The determination of whether the unexplained bank deposits constituted income presents a narrow factual issue. The commissioner’s determination of a deficiency is presumed to be correct, and the taxpayer has the burden in the tax court of proving it wrong. O’Dwyer v. Commissioner of Internal Revenue, 266 F.2d 575, 588 (4th Cir.), cert. denied, 361 U.S. 862, 80 S.Ct. 119, 4 L.Ed.2d 102 (1959). While an arbitrary assessment may destroy this presumption, e.g., Helvering v. Taylor, 293 U.S. 507, 514, 55 S.Ct. 287, 79 L.Ed. 623 (1935), we cannot accept the taxpayer’s contention that the determination of the deficiency in this case was arbitrarily made. In the absence of records kept by the taxpayer showing the source of his cash receipts the Commissioner may look to other sources of information to establish income, and may take into account, as prima facie evidence of income, bank deposits made by the taxpayer during the years in question.” Boyett v.
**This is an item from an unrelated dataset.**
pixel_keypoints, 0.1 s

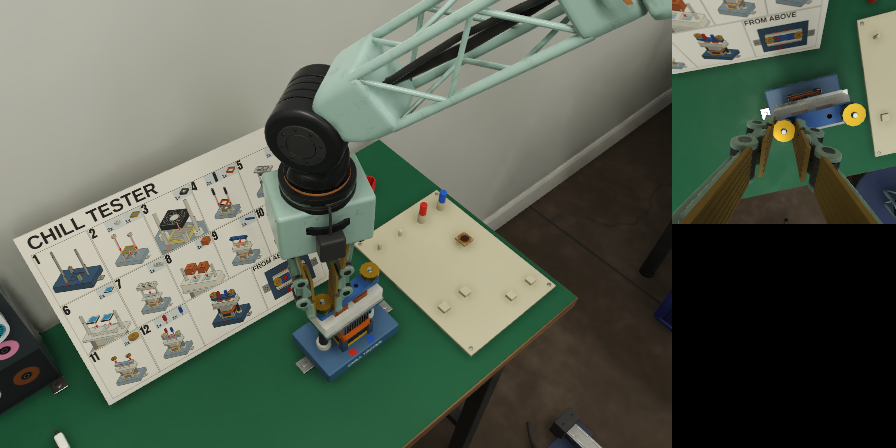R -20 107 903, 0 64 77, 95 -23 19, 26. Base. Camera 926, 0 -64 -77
Commissioner of Internal Revenue, 204 F.2d 205, 208 (5th Cir. 1953). Under the circumstances, the tax court was not bound to find that the presumption accorded the commissioner’s determination was overcome by the vague and indefinite testimony of the taxpayer. Factor v. Commissioner of Internal Revenue, 281 F.2d 100, 111 (9th Cir. 1960), cert. denied, 364 U.S. 933, 81 S.Ct. 380, 5 L.Ed.2d 365 (1961).

The commissioner conceded that some of the disputed deposits were not income. The tax court accepted the taxpayer’s corroborated testimony with regard to another deposit. These circumstances, however, do not destroy the presumption supporting the commissioner’s determination of the deficiency with respect to other items or demonstrate that his assessment was arbitrary. Marcello v. Commissioner of Internal Revenue, 380 F.2d 494, 497 (5th Cir. 1967); Banks v. Commissioner of Internal Revenue, 322 F.2d 530, 548 (8th Cir. 1963).

The judgment is affirmed. 
      
      . Mrs. Mills hdd no income. She is a party only because she and her husband filed a joint return. Hugh N. Mills will be referred to as the taxpayer.
     
      
      . Hugh N. Mills H 67,067 P-H Memo TO. The case is not officially reported.
     
      
      . For some reason that does not clearly appear in the record, the taxpayer was able to exercise options when he again became connected with the company later in 1961.
     
      
      . 4,000 shares were a reissue. The rest were new.
     
      
      . During September 1961 the taxpayer himself sold 1,100 shares at $2.50 per share. Seven hundred of these were sold to Dandy.
     
      
      . The taxpayer does not contend that the options should be treated as restricted stock options under § 421 of the Internal Revenue Code of 1954, which was in effect at the time. In 1964, § 421 was replaced by new §§ 421-425 [26 U.S.C. §§ 421-425] providing for special treatment of qualified and restricted stock options.
     
      
      . Dicta found in pre-LoBue cases cited by the taxpayer are no longer applicable E. g., Connolly’s Estate v. Commissioner, 135 F.2d 64, 67, 146 A.L.R. 1387 (6th Cir. 1943) ; Hawke v. Commissioner of Internal Revenue, 109 F.2d 946, 950 (9th Cir.), cert. denied, Hawke v. Helvering, 311 U.S. 657, 61 S.Ct. 11, 85 L.Ed. 421 (1940).